The stepflexmix function takes care of a lot of this for us. We can specify a range of k, which tells us the number of groups to explore. We can also select nrep, which tells us how many times to fit the model at each level of k. 20 is fine for exploring, but you may try nrep values as large as 1000 if you want to be confident that are getting a consistently good solution.
```{r}
set.seed(100)
models <- stepFlexmix(votes~1,k=1:6,model=FLXMCmvbinary(),nrep=100,drop=FALSE)
models
plot(models)
```
Unlike the mclust library, flexmix plots BIC so that lower is better. Here, the BIC tends to favor two groups, but the AIC favors 5 or more groups. Notice that drop, which defaults to TRUE, can prevent groups from being completely dropped. If we look at the output, we se that even for this case, the ultimate value of k that was acheived is often not the same as the starting value (k0), and we never ended up with more than 6 groups. Notice also that the best solutions have slightly different BIC values--even within 6-group solutions. This means that we would probably want to increase nrep to make sure we consistently find the best group.

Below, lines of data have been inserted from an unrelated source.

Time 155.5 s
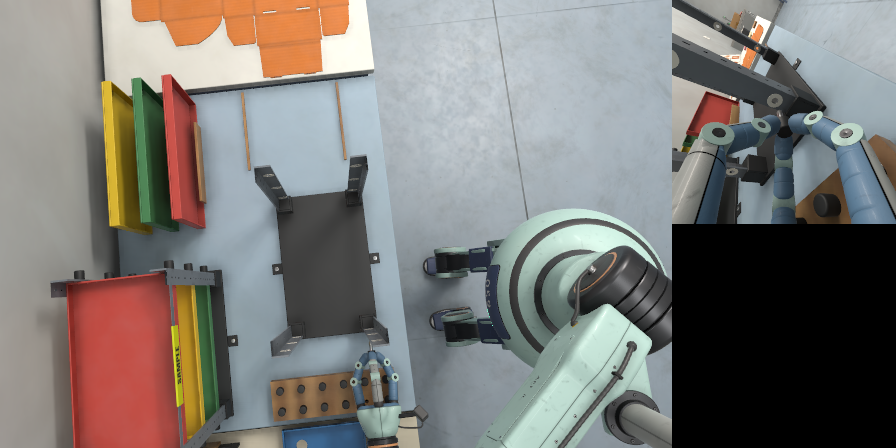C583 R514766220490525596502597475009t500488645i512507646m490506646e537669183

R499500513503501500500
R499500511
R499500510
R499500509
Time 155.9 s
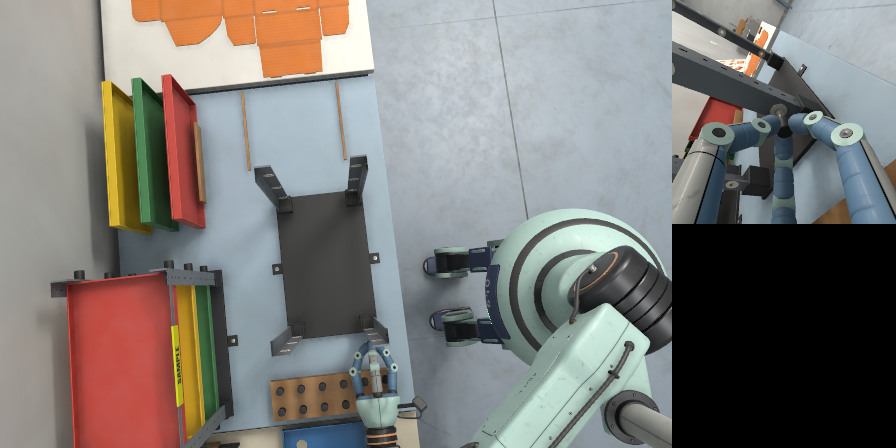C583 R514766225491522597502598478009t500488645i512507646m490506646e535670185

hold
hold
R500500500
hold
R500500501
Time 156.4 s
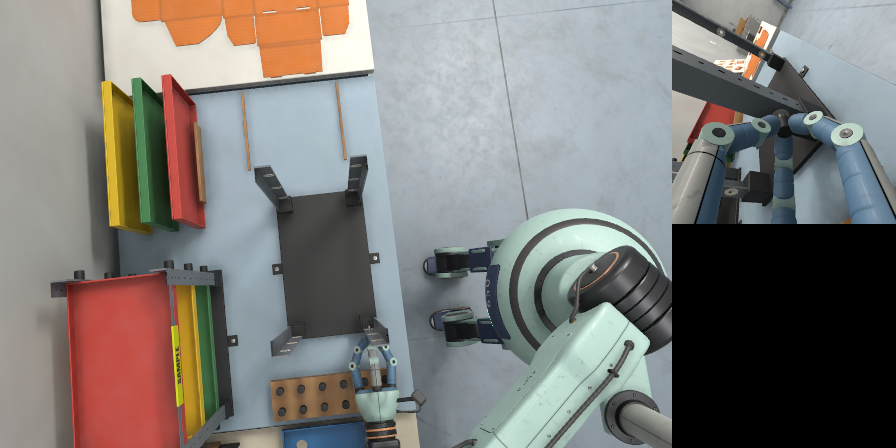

A number of functions let us extract the model and extract information from them model. We can extract the best model using getModel; if we specify the statistic ("BIC" or "AIC") it will pick out that model; if we specify a number, it will pick out the model with that number of components.
```{r}
bestmodel <- getModel(models,"BIC")
bestmodel
summary(bestmodel)
plot(bestmodel)
parameters(bestmodel)
clusters(bestmodel)
table(party,clusters(bestmodel))
```
If you plot a model, it shows a 'rootogram'. This is a histogram of the likelihood of each item being in each model. Ideally, if you have clear separation, you have a lot of densiity at the edges, without many ambiguous cases in the middle.
We can pick out an arbitrary model too:
```{r}
bestmodel <- getModel(models,4)
bestmodel
summary(bestmodel)
plot(bestmodel)
parameters(bestmodel)
clusters(bestmodel)
table(party,clusters(bestmodel))
matplot(parameters(bestmodel),type="o")
```
If forced to classify the politicians into 4 parties, we get one group of democrats, two republicans, and one mixed outlier group. We could maybe sort the issues (since they are abritrary) to get a better picture. We can make a table with declared party membership to determine who belongs in which group. Then, we can arrange issues using another clustering solution.

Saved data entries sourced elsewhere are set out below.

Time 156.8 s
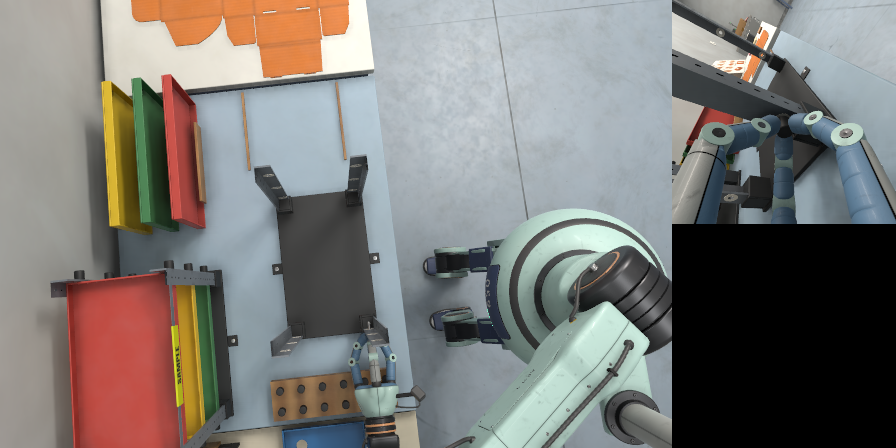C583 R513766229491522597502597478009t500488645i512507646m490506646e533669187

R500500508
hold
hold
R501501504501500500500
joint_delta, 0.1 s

```{r,fig.width=8,fig.height=8}
set.seed(101)
tab <- table(party,clusters(bestmodel))
gparty <-c("D","R")[apply(tab,2,which.max)]
p <- parameters(bestmodel)
grp <- kmeans(p,centers=7)
ord <- order(grp$cluster)
par(mar=c(3,25,2,1),las=1)
matplot(p[ord,],1:54,pch=gparty,type="o",yaxt="n",ylab="",xlab="Agreement with rater on bill")
grid()
axis(2,1:54,paste(paste(key$V1,key$V2)[ord],sort(grp$cluster)),cex.axis=.75)
```
This clustered questions into 7 groups, then just displayed them in order of the (arbitary) group number. Looking at the bills, it is difficult to determine why they clustered together, or why the 4-party solution divided parties on specific issues, but someone who follows Michigan politics may learn important things from this solution.